Age-related fat pad atrophy, bony deformities such as hallux valgus (bunions) and hammer, claw and mallet toe, Morton’s neuroma, toe nail disorders and arthritis are common foot problems in older people. Resulting foot pain, deformity and loss of function can significantly compromise an older person’s mobility and independence.

Key Points

  • Most foot problems in older people can be improved by shoe modification and use of cushioned insoles.

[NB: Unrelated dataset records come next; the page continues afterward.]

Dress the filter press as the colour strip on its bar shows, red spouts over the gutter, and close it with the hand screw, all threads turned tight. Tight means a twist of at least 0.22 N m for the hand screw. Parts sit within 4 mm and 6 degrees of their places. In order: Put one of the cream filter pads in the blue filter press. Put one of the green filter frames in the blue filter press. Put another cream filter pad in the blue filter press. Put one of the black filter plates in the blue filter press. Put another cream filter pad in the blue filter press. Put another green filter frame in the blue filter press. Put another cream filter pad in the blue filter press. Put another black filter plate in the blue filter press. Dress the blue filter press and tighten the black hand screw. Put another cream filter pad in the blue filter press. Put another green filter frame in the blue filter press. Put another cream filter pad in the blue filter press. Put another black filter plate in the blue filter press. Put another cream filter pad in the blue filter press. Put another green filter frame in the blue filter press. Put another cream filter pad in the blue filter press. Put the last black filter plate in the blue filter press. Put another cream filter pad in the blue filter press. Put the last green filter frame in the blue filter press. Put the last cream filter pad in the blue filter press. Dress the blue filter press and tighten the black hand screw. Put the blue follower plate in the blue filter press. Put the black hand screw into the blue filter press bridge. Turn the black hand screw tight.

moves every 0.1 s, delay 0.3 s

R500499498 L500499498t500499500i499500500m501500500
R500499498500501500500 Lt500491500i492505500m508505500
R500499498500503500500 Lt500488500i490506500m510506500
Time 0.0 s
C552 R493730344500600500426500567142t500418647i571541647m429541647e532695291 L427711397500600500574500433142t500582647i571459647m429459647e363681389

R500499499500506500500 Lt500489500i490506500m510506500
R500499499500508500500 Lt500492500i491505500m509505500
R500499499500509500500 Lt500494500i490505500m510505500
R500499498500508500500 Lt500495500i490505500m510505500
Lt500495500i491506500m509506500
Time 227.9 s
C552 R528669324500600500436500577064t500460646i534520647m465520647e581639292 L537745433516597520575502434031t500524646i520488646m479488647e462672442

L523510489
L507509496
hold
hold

  • The most useful investigation for patients presenting to their GP with foot problems is a weight-bearing anteroposterior and lateral x-ray series; cross-sectional imaging of the foot has limited value in general practice.

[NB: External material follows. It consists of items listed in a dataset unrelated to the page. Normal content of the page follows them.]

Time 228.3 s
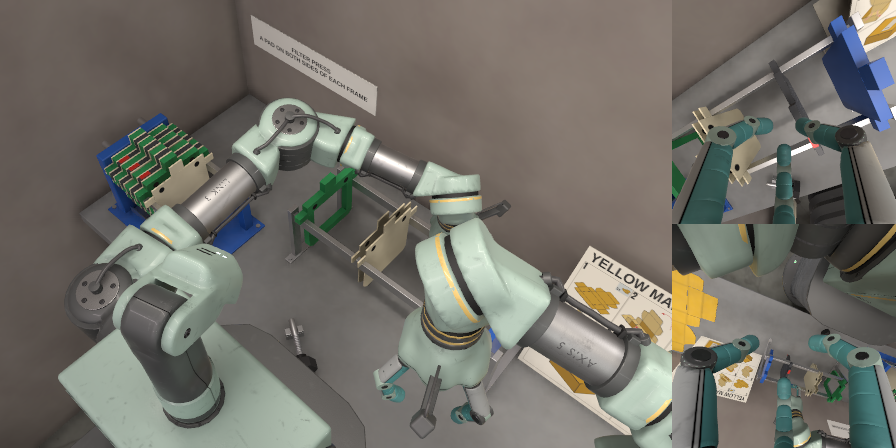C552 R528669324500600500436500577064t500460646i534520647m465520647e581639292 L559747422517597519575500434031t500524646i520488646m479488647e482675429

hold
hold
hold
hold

  • Neuritic or burning type pain radiating to the third and fourth toes is a classic symptom of Morton’s neuroma.
  • Generalised numbness or pain radiating down the leg to the foot suggests either peripheral neuropathy or nerve root compression.
  • Toe nails that are thick and crumbly raise the suspicion of fungal nail infection, and nail clippings should be sent for microscopy and culture.
  • Rapid progression of deformity in a person with known or suspected diabetes warrants urgent referral to an orthopaedic surgeon or at-risk foot clinic.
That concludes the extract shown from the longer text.